Nowhere is this truer than in the retail sector, which saw demand rise exponentially and, in some cases, unexpectedly. Ten years ago this might not have presented a problem, as most bricks-and-mortar retailers would have welcomed queues of customers winding out of their stores and out into the streets of their local High Street. However, as the weather turned colder and the nights began to draw in last year, it seemed that more and more consumers chose to stay away from visiting local stores and caught the online retail bug instead.

 

Indeed, Ipsos Retail Performance reported that fewer shoppers hit the streets on Boxing Day than in previous years, with footfall down by 4.7% on what is traditionally one of the busiest shopping days of the year, with many experiencing huge online Christmas Day surges instead.
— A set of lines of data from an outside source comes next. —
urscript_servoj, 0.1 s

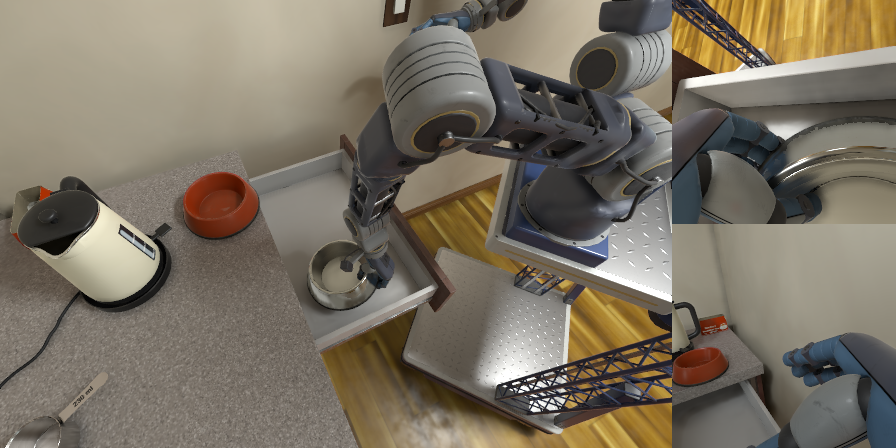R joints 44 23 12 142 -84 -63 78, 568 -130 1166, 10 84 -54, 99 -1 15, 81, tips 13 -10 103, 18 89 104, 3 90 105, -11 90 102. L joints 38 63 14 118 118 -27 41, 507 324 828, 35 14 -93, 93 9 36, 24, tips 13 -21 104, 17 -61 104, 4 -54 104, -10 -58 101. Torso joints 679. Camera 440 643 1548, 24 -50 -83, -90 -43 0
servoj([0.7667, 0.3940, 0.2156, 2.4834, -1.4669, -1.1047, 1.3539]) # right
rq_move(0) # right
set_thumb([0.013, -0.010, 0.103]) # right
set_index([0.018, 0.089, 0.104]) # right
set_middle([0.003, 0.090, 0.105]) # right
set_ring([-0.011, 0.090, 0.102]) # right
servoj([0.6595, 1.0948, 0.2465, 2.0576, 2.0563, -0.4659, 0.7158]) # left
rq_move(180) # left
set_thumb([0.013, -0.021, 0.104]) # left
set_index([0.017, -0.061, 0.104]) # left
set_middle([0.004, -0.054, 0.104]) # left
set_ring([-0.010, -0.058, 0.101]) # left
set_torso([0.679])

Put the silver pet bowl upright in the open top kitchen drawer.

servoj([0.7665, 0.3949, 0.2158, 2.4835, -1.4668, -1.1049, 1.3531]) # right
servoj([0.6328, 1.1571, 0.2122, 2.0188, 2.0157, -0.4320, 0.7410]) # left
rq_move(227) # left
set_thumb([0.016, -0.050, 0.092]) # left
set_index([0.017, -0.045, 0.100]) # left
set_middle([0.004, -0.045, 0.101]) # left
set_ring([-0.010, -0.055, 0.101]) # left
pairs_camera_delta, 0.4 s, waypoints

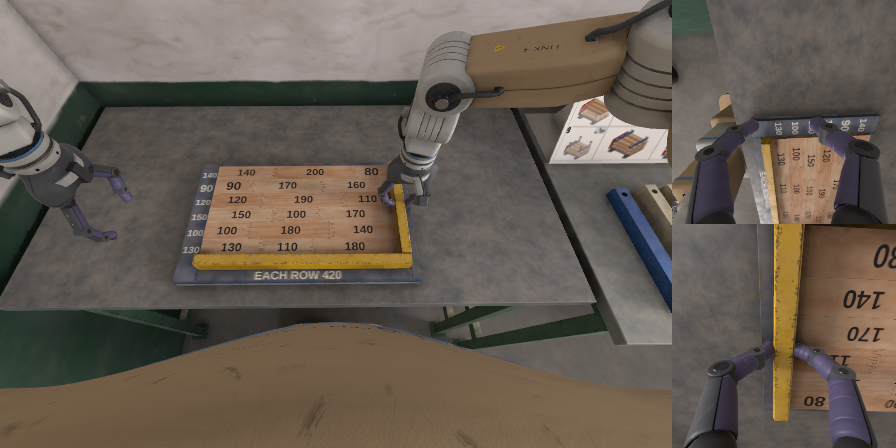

What this tells us is that people’s festive shopping behavior is changing, with many not only choosing to shop online, but an increasing number also to do so well ahead of the Christmas period.

 

Black Friday is an excellent example of this. Traditionally an American tradition, the idea of discounting stock at the end of November, and in anticipation of the pre-Christmas rush 2014 was the year this phenomenon took off in the UK. What was perhaps surprising was the extent to which some of the leading names in ecommerce were caught off guard by the sudden upsurge in demand, with the likes of John Lewis and Argos all struggling to cope with the increased traffic their websites were experiencing.

 

But are these problems avoidable at a time of year when surges in customer demand are frequent? The answer is an emphatic yes, and it’s one lesson that retailers would do well to learn as they look back at how they performed at the busiest time of their year. Christmas 2015 might seem like a long way away, but if there is not a fundamental change in mindset put in place before then, many e-retailers could face the same issues later on this year.

 

What’s clear is that too many businesses have been guilty of being a little too restrictive in their thinking. The vast majority tends to plan their expected or anticipated capacity for traffic a month in advance. This means that if there is a sudden spike in traffic that they haven’t accounted for, their website will go down or perform badly, leading to lost customers and revenue.

 

To return to our previous example of a bricks-and-mortar retailer, it’s a little like restricting the number of customers that are physically able to enter your store at any given time. When you factor in the fact that today’s customers are becoming increasingly impatient and unwilling to wait, then asking them to wait in a queue ‘outside’ their online store is no longer a viable option. Instead retailers must start to think three dimensionally when it comes to resource planning.

 

The answer is to put infrastructure in place that is able to deal with the elasticity of demand, and which can scale upwards or downwards to deal with it. They must stop thinking of their online retail space as a finite resource that can only allow a certain number of people at any time. Indeed, to do so is to undermine the value proposition of the entire online shopping experience. Instead of viewing it as a physical space with four walls and a limited capacity, they must be prepared to see it as a constantly shifting resource that can react to what their customers are doing in real time and respond to it.

 

One thing’s for sure – as the last of the New Year hangovers clear, the sore heads experienced by party-goers will be nothing compared to the headaches faced by retailers if they get their online retail strategy wrong. Perhaps the biggest lesson we can all learn from the festive period is that although capacity can be the key to retail success at the busiest times of the year, it’s also something that must be scalable and flexible. If you have one New Year’s resolution for 2015, make sure it’s that you and your online retail business begin to think three dimensionally!